Кобылица перешла на галоп, носясь по треку и взбивая пыль копытами. Солнце плясало на ее шкуре, под которой играли хорошо тренированные мускулы.
— Беги! — Прислонившись к дыре в заборе, Гарри наблюдал за животным, и ему вдруг стало очень тоскливо.
Немного погодя он выпрямился и крикнул через конный двор:
— Зама, забери лошадь.
Два грума вели племенную кобылицу на длинном поводу. Ее ноздри раздувались. Гарри стоял с закрытыми глазами, пока троица не скрылась из виду.
— До встречи, моя красавица, — прошептал он дрожащим от волнения голосом.
Майкл «Коуртни спешился на вершине среди скал. Целую неделю он боролся с искушением вернуться на это место. Ослушаться родителей казалось ему вероломством.
Впереди виднелось крохотное пятнышко Теунискрааля. А между лесом и железной дорогой торчали крыши Ледибурга.
Но Майкл не смотрел туда. Он стоял рядом со своей лошадью, глядя на гигантские вершины деревьев на северной стороне холма.
Акации сильно выросли и заслоняли кронами тропинки между рядами. Зеленые вершины раскачивались, напоминая волны, гуляющие по морю.
До Львиного холма было очень близко, но это была запретная территория, как дремучий лес в волшебной сказке. Он достал бинокль из седельной сумки и направил на крышу дома. Новая соломенная крыша, еще неповрежденная непогодой, возвышалась над кронами акаций.

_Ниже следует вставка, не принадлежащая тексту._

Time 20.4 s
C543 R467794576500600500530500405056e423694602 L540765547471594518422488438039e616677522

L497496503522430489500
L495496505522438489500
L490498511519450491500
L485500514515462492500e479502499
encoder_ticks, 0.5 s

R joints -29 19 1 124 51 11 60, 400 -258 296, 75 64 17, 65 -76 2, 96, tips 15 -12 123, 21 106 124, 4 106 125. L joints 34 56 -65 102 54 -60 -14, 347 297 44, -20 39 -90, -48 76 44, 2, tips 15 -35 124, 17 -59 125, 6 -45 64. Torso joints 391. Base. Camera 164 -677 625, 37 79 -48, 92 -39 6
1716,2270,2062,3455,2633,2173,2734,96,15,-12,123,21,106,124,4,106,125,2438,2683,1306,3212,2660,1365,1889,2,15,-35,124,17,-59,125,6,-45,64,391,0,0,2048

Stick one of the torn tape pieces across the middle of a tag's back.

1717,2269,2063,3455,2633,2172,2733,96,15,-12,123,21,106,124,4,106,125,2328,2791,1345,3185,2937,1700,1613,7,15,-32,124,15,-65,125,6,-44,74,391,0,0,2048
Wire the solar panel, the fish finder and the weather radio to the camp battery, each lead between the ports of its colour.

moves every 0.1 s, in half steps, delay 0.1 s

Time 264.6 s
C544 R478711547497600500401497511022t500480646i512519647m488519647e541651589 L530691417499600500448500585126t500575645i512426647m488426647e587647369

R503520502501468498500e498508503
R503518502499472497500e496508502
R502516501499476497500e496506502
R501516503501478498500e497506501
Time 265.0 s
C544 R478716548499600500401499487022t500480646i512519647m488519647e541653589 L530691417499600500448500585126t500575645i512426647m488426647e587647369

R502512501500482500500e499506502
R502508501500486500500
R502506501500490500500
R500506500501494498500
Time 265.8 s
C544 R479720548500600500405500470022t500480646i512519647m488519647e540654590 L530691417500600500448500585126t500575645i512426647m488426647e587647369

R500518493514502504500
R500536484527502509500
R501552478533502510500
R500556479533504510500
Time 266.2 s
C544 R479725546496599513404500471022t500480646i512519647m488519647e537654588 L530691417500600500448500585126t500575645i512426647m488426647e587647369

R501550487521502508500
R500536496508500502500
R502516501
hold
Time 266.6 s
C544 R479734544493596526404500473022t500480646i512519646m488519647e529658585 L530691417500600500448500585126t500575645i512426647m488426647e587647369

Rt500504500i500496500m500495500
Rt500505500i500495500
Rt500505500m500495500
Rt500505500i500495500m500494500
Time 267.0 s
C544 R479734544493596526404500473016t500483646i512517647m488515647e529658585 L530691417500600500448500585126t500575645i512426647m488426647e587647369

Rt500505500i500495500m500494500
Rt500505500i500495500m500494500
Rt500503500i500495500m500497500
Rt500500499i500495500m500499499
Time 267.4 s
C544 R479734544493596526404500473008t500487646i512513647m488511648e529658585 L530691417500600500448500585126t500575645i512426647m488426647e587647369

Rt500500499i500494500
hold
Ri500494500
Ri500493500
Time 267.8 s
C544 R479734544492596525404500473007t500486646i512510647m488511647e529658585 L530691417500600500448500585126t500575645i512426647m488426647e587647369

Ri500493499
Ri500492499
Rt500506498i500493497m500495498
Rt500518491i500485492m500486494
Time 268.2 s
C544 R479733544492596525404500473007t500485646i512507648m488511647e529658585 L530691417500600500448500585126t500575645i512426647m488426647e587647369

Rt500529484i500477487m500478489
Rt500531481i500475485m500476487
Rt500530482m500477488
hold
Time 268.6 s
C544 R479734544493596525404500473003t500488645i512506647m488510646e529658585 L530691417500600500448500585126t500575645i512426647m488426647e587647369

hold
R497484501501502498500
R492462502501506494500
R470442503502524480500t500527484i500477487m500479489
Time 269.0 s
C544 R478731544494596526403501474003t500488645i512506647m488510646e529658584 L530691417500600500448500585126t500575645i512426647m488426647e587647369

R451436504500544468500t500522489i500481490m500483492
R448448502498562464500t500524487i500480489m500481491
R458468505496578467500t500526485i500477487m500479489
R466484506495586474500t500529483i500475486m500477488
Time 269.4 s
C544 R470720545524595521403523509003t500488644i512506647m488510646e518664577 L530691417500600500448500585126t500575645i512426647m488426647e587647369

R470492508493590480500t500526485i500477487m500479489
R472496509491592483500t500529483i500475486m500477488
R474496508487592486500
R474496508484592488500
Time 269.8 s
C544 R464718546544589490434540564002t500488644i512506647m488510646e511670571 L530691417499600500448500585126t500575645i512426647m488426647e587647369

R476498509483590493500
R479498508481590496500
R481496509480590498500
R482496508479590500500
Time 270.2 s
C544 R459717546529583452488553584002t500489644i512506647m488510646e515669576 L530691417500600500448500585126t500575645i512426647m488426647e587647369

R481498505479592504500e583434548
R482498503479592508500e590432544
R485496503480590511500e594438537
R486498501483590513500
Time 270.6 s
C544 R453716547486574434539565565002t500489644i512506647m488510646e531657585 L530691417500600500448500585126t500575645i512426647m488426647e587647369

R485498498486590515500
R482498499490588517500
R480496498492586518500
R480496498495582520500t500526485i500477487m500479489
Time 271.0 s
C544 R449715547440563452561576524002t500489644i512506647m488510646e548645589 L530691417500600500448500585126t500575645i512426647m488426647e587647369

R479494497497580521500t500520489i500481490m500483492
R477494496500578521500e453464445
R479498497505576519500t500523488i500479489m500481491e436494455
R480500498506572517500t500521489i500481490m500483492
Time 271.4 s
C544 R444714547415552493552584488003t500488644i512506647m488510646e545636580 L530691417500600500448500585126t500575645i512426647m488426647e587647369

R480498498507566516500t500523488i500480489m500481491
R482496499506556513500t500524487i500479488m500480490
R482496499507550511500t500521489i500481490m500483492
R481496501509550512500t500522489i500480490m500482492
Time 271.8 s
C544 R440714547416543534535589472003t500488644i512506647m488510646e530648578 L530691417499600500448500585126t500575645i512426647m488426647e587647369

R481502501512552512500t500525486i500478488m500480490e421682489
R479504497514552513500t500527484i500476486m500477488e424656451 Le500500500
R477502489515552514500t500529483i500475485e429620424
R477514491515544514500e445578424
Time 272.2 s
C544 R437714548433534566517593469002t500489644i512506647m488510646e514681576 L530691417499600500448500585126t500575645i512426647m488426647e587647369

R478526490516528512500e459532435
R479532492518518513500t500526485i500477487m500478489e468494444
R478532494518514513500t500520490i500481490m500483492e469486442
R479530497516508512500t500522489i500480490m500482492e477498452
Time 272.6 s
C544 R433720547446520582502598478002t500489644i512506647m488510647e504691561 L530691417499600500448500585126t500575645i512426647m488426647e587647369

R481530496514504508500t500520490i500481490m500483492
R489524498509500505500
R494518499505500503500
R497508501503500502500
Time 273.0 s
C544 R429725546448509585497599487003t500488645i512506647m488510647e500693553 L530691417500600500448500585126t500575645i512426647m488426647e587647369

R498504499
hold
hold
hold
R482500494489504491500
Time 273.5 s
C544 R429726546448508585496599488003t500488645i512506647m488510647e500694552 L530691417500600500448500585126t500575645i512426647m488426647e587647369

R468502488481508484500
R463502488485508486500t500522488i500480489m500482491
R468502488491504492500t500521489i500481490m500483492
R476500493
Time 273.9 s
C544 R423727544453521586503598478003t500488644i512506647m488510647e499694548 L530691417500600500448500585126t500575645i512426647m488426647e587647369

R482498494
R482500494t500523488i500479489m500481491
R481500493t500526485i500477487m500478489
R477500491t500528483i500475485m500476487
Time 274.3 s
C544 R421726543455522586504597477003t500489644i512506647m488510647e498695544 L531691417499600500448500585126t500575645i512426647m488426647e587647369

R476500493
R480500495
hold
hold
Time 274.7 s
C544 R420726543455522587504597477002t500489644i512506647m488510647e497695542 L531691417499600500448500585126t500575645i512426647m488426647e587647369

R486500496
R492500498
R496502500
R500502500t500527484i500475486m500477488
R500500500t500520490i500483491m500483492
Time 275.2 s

«Там бабушка. Я мог бы навестить ее. В этом нет ничего плохого. А его там нет. Он — на войне».
Майкл медленно положил бинокль в сумку. Он знал, что не поедет на Львиный холм, его связывало слово, данное матери. И вообще, он был связан многими обещаниями.
Он с грустью вспоминал их аргументы за завтраком и понимал, что родители опять победили. Он не мог оставить их, так как они не выживут без него. И он не сможет пойти на войну.
Иронично улыбаясь, он вспоминал свои фантазии. Участвовать в битвах, по вечерам разговаривать у костра и бросаться на штыки неприятеля.
Во время, рождественских каникул он проводил много времени, глядя в бинокль, не мелькнет ли где фигура Сина Коуртни. И теперь с чувством вины вспоминал, как однажды с восторгом наблюдал за дядей, который шел между, молодых побегов акации.
Но теперь он уехал, и ничего плохого не будет в том, если он навестит бабушку. Как неспокойно было на душе. Наконец, тяжело вздохнув, он поехал к Теунискраалю.
«Я не должен никогда приезжать сюда, — твердо решил Майкл. — Особенно после того, как он вернется домой с войны».
Они устали, устали до изнеможения. Жан-Поль Лероукс наблюдал за вялыми бурами, которые спешились и стреноживали коней.
Они устали от трех лет бегства и борьбы, ослабли, учась защищаться, огорчаясь, хороня товарищей, переживая за женщин и детей, помещенных в лагеря; они страдали, видя сожженные дотла дома.
Возможно, это конец, подумал он и снял потертую тирольскую шляпу. Возможно, нам придется признать, что все кончено и надо сдаться. Он вытер лицо шарфом, изменившим цвет от пота и сырой земли. Он смотрел на руины дома на обрыве у реки. Огонь перекинулся на каменные деревья, их листья пожухли и медленно облетали.